Old Town was bustling with hungry crowds Sunday as it hosted the eighth annual Orie’s Garlic Fest.

The festival is the brainchild of Megan Greenway and Wes Johnson of Orie’s Farm Fresh, a small farm along Cowskin Creek in west Wichita.
It started on their land, moved to Eberly Farms its second year, and since 2021 has called Old Town home.
Each year it gets bigger.
And this year was no exception.
As a chef and owner of Public, I’ve cooked with many of their garlic varieties. More than two dozen.
Garlic is perhaps one of the most essential ingredients for savory cooking.
Over time, I’ve also become friends with Megan and Wes.
And I’m not the only one.
Also at the festival: Doug and Tanya Webster of Rolling Prairie Acres in Sigourney, Iowa.

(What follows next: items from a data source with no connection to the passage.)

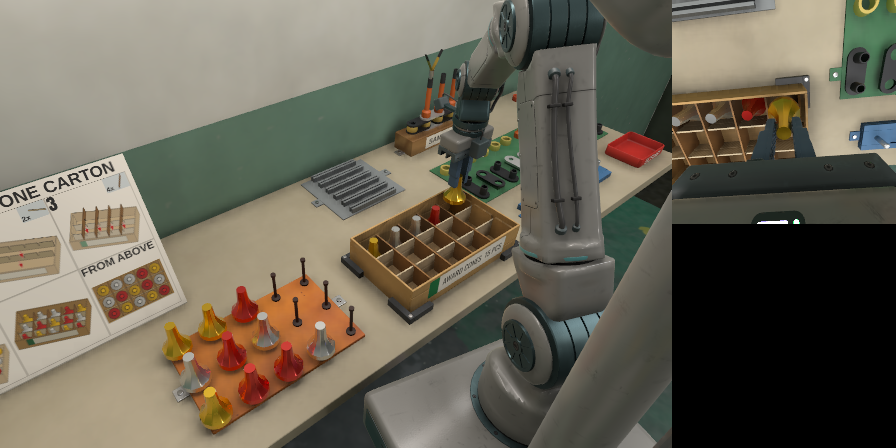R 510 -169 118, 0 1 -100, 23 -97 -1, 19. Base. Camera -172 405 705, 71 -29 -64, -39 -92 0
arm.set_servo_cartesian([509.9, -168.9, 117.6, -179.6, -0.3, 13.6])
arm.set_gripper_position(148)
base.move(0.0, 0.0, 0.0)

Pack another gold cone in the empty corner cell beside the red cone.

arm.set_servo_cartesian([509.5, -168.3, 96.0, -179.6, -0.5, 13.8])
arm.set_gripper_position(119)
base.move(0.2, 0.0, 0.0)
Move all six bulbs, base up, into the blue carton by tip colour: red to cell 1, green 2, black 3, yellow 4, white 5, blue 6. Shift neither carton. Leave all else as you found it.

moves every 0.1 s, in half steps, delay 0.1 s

Their local garlic fest shut down a few years ago. Searching for a new outlet, they connected with Orie’s on Instagram.

By chance, Wes was driving through the Midwest, stopped to meet them and invited them to Wichita.
Now, three years later, they’re regulars. Vendors. And part of the Wichita community.

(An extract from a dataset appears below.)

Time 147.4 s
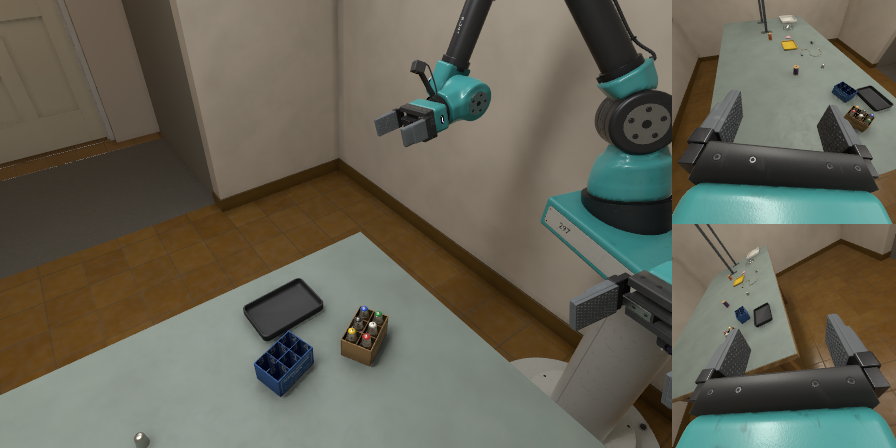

Like Orie’s, the Websters work to preserve garlic diversity. Hard neck. Soft neck. Heirlooms.
They farm organically, regeneratively.
They hand-harvest, cure and braid each bulb, sorted by sugar content and storage life.
Garlic’s roots stretch back thousands of years to Central Asia.
We know it for its punch. Its bite. Even its breath.
For Megan, for Wes, for Doug and Tanya …
Garlic brings people together.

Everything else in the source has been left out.